I just started experimenting with the .NET framework and I noticed that when I run:
dotnet list packagein the JavaScript Debug Terminal of VS Code I get all my packages as I should but they have strange Links attached to some of them that lead to scam sites.
ex:
> Windows.EntityFrameworkCore.SQlite --> ww1 .entityframework.com which is a shitty site pretending to be .NET hiring developers.
....
enter image description here
I tried running anti virus scans and cleanups. Nothing detected.
I tested on PowerShell, GitBash and Cmd terminals. Nothing, only happens in the JavaScript Debug Terminal
I tried disabling all my VS Code extensions (including the built-in ones) except the JavaScript debugger to see if its coming form another extension.
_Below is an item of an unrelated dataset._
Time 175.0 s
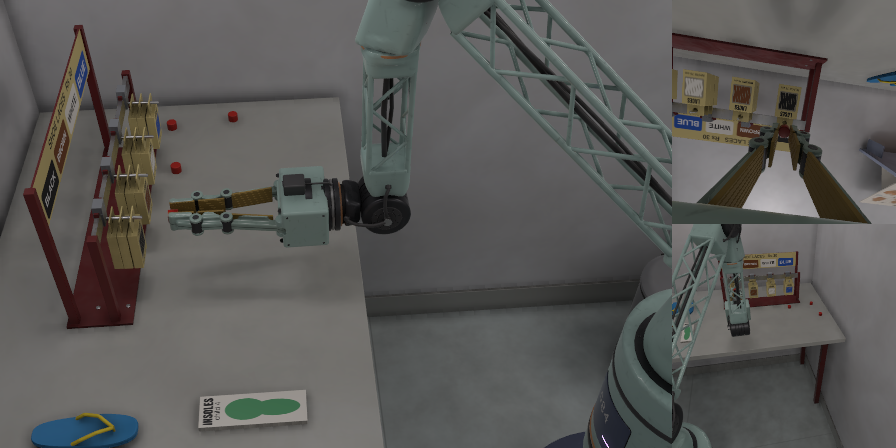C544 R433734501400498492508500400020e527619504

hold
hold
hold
Still there.
I have heard of extension vulnerabilities and VS Code Hacks but this is a built-in plugin.
Has this happened to anyone?
VSCode is configured to attempt to parse strings from any output that could represent a valid URL and present the option to you as a clickable link for convenience.
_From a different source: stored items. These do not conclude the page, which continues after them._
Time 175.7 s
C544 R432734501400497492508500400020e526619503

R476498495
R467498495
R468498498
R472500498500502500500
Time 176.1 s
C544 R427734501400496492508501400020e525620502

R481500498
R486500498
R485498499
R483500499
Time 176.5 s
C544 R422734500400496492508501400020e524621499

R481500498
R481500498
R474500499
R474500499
Since .tools is a valid TLD, it thinks the string Microsoft.EntityFrameworkCore.Tools is referencing the URL http://microsoft.entityframeworkcore.tools/ which it seems has been parked by an unscrupulous individual or organization. You as the developer should understand that this is a namespace reference and not a URL, and thus there is no value in clicking it.
This is not indicative of any sort of malware or any real malfeasance.